Many lifetime members, including the legitimate media practitioners of the National Press Club of the Philippines are sad these days.
You know the reason why? It’s because the ticket of officers comprising of the Good Guys have lost to those who were accused of allegedly stealing the multi-million mural made by Philippines’ national artist Vicente Manansala.
All the legit and honest mediamen from the well-respected publications in Metro Manila have expressed frustrations over the defeat. Despite the droves of pro-reform lifetime and regular members who came in to vote against the opposition group, it wasn’t too much to hurdle the burden of winning the election contest.

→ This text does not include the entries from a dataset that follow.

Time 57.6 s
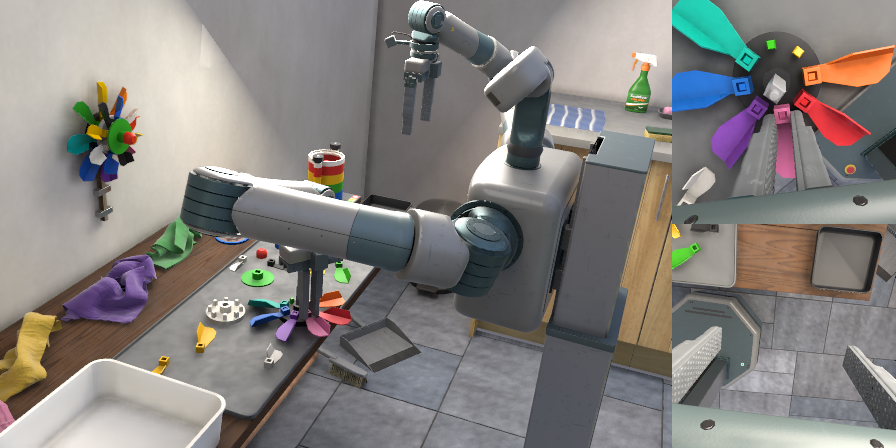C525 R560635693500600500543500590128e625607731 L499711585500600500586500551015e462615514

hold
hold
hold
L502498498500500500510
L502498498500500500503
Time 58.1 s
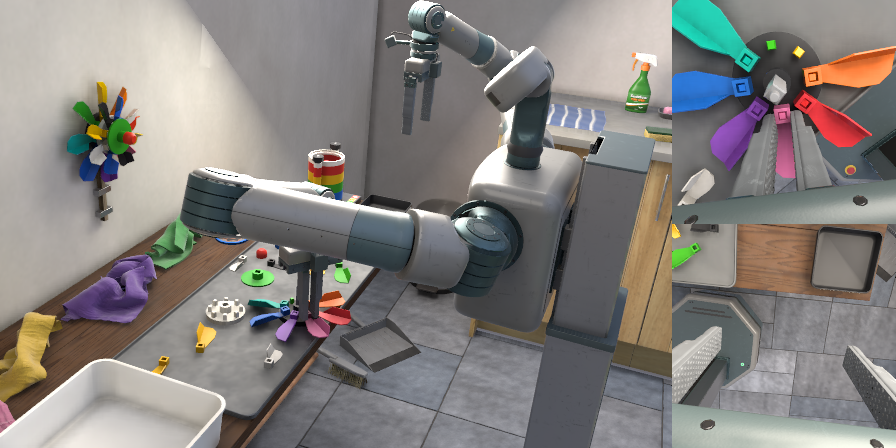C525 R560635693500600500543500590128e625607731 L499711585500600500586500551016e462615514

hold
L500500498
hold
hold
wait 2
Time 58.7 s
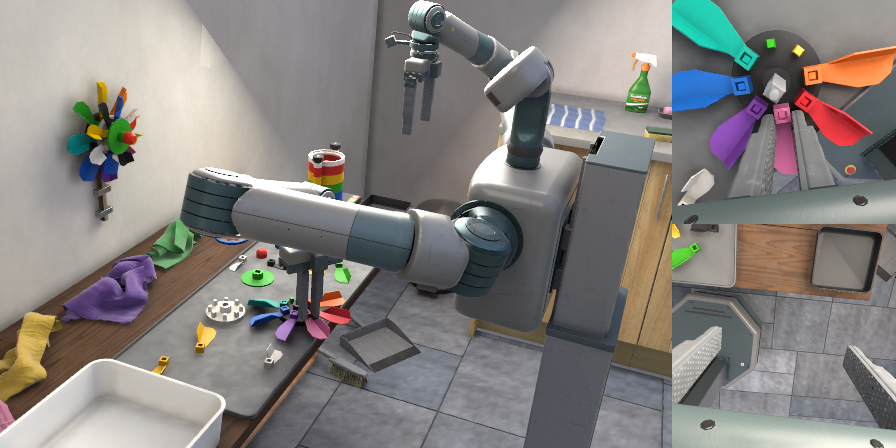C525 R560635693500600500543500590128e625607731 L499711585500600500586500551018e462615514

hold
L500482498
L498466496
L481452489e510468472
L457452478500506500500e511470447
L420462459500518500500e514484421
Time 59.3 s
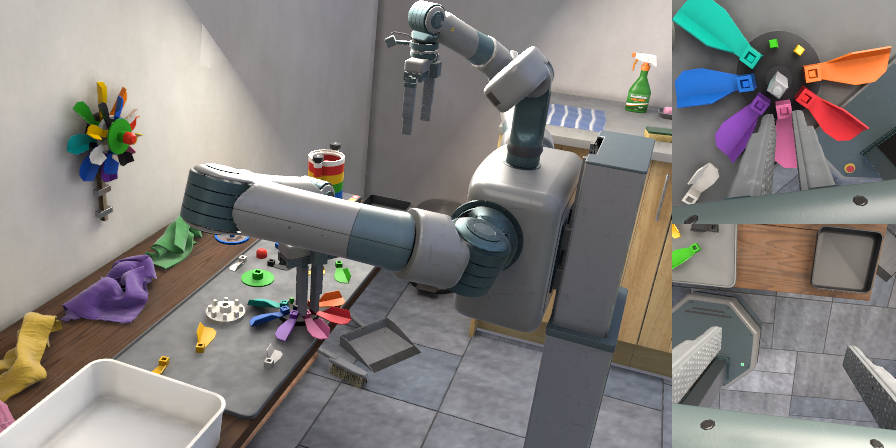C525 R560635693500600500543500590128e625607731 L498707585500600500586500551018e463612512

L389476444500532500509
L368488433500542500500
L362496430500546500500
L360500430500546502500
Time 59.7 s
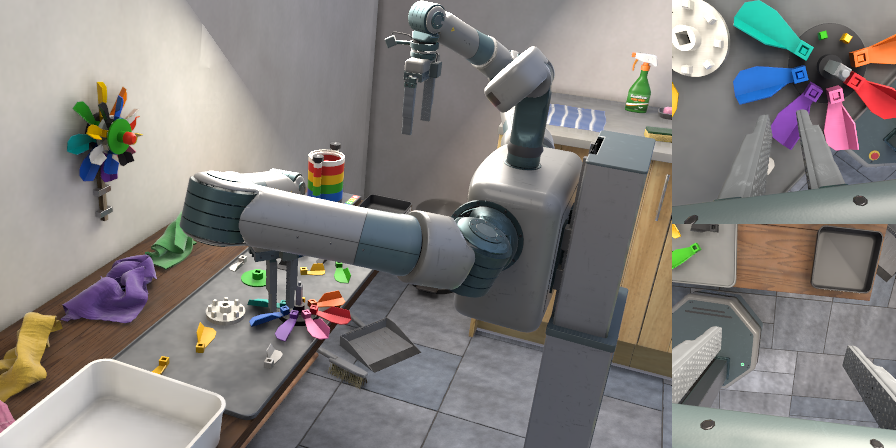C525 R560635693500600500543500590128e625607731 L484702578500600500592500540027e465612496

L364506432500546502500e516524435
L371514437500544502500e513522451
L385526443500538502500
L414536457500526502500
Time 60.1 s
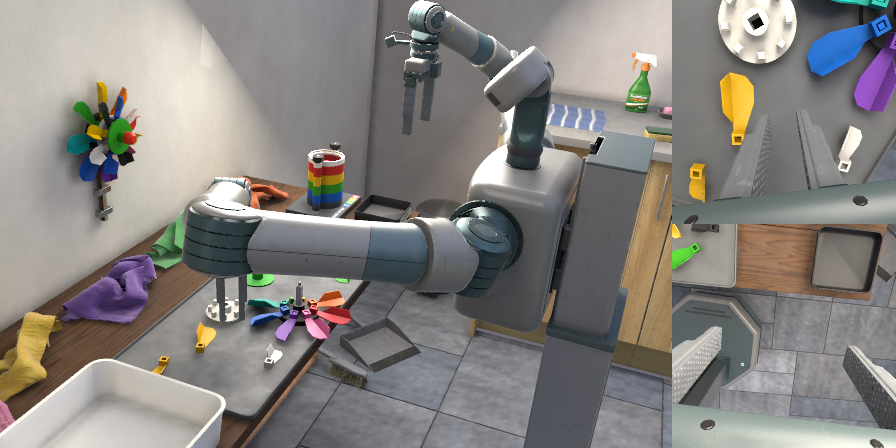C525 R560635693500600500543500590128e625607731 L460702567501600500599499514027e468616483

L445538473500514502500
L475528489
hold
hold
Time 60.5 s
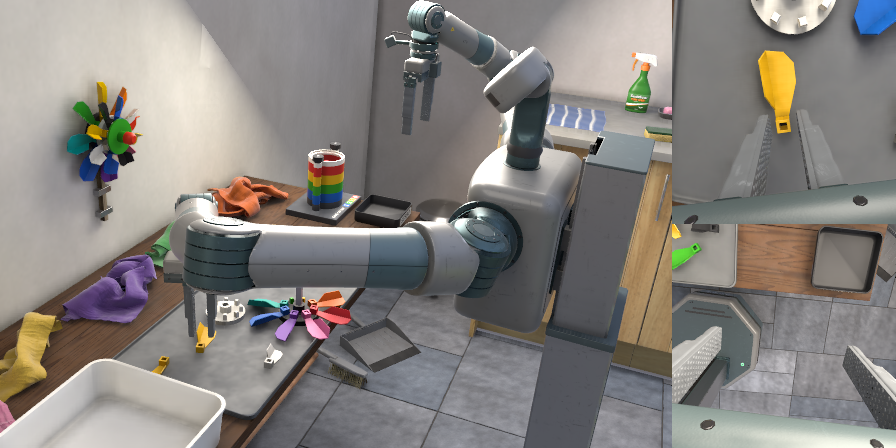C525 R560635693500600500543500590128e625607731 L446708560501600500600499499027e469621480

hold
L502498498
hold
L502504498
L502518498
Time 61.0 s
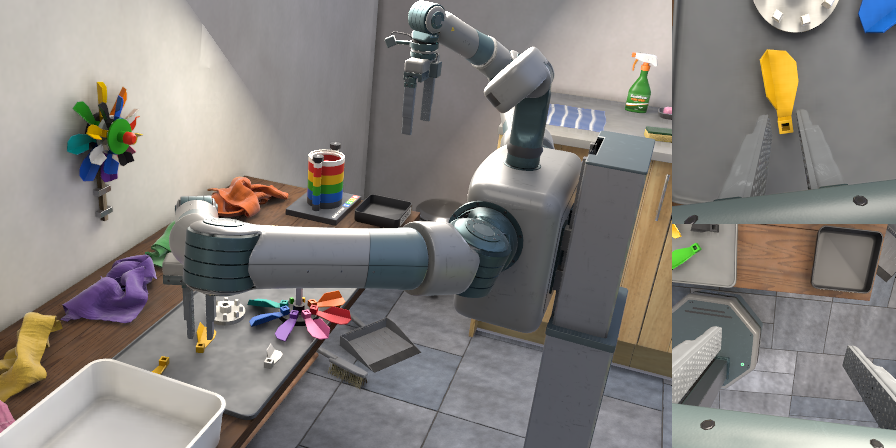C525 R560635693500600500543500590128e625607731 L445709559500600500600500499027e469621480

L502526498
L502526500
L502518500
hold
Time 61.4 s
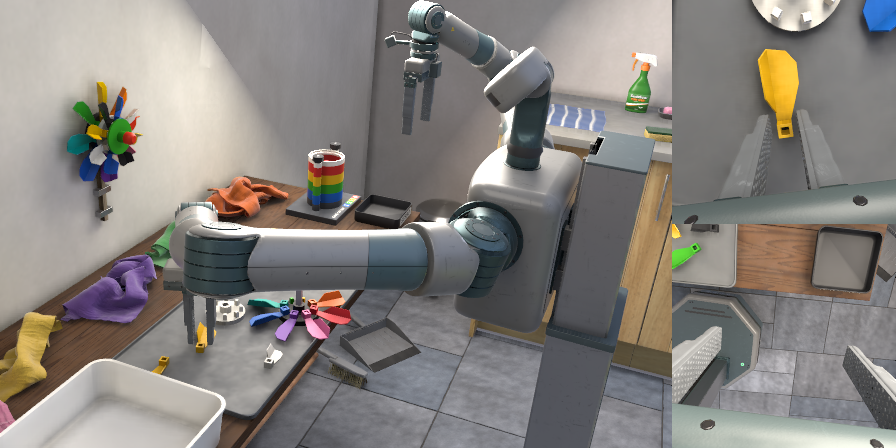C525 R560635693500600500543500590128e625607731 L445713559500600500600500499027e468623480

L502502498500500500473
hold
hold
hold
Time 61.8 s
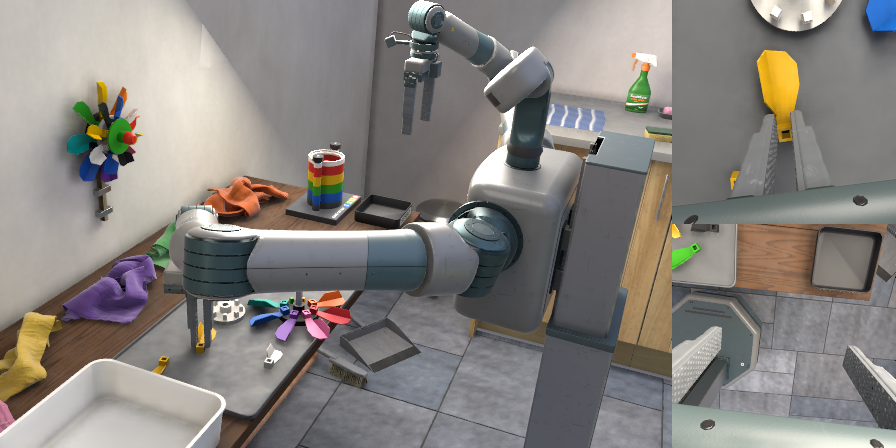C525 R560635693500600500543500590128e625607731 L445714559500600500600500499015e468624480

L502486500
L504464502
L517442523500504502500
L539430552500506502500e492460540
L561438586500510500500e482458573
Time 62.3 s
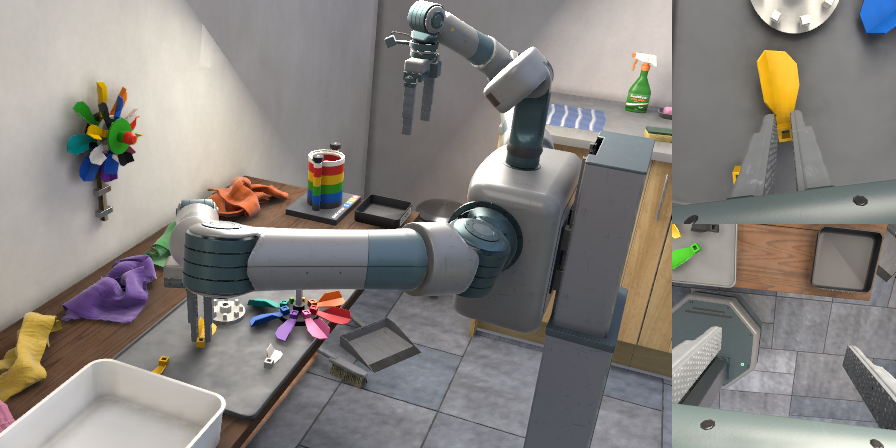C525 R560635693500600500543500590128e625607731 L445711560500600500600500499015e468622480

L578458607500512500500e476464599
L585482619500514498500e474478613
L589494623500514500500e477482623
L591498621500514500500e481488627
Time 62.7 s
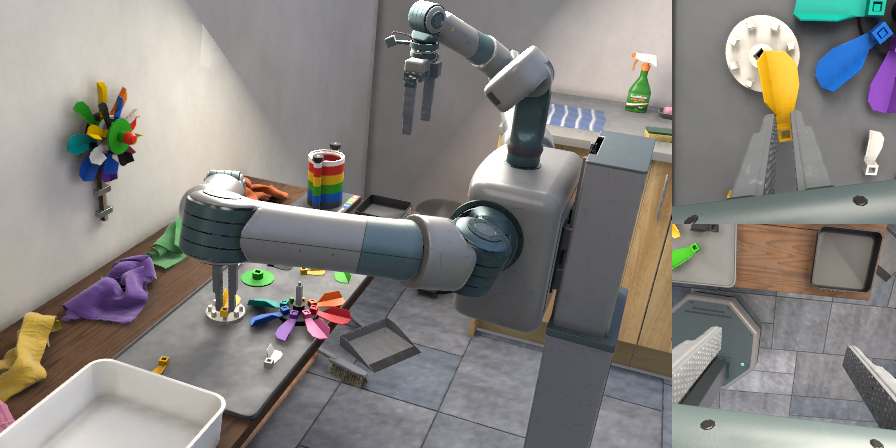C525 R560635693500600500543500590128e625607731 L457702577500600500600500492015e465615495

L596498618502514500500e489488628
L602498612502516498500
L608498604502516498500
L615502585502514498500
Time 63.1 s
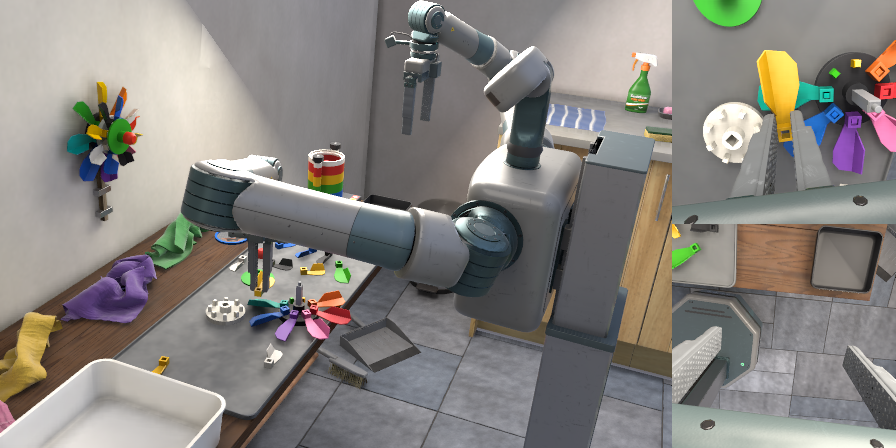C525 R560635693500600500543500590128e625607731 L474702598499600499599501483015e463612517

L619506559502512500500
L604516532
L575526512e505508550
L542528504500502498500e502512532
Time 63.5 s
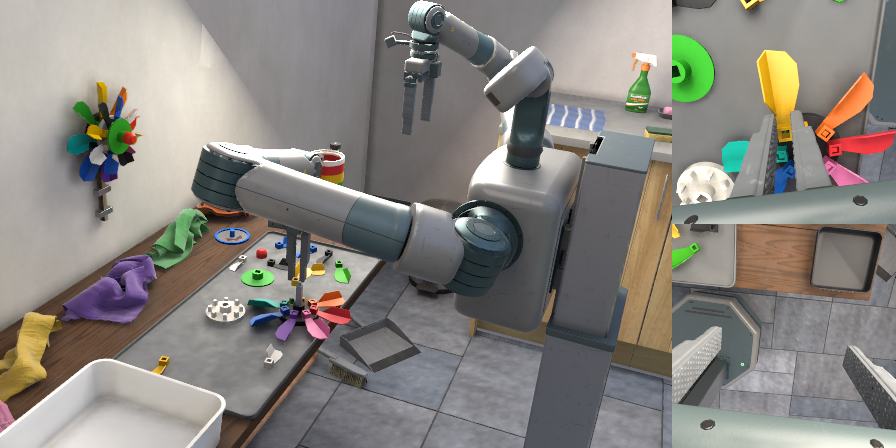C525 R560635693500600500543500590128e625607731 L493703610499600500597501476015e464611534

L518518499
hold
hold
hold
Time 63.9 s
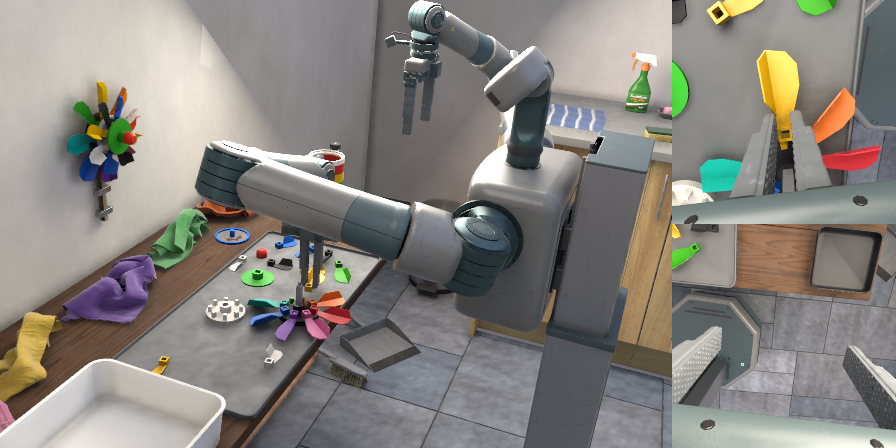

Again, I’ll say this. In any election, money always change hands. At this stage when most of the media practitioners are not just getting reasonable salaries from their employers, with others just relying on a freelance piecemeal basis, you cannot be certain about their vulnerability to the sinister offers from the other group. And who wouldn’t be tempted to do just that, knowing that most of them are in need of money for transportation and meal allowances. These benefits are not accorded in some publications.
From the media organization where I came from, my colleagues were always hankering that someday those at the top would realize that reporters need allowances when they go to their beats. And it’s not surprising when I hear that some mediamen just take bribes, and forget about the Journalism Code of Ethics.
I wouldn’t be surprised, too, why the regular members from the bad guys who run the three fly-by-night tabloids at the Bureau of Customs, have won the NPC election. What the publishers and editors of these tabloids did was to accredit all their regular staff, correspondents and stringers so that they could become regular members of the National Press Club. All one has to do is to produce three published articles and with the endorsement of the publisher and a regular member from the NPC, the membership committee doesn’t have a choice but to register the new members, provided they pay their membership dues.
Now, Philippine Daily Inquirer columnist Mr. Neal Cruz was perhaps uninformed about this. And there is now way you can clean up the NPC list of undesirable members considering that they are paying their membership dues to the Club. The membership dues are what the NPC needs for its survival.
All the regular members could expect from the new set of officers is that reforms must be instituted at the NPC. From what it looks as if the NPC’s former image and glory are being tarnished because of these shenanigans and lousy management from those who are after to protect their interests at the customs bureau rather than the media industry in general.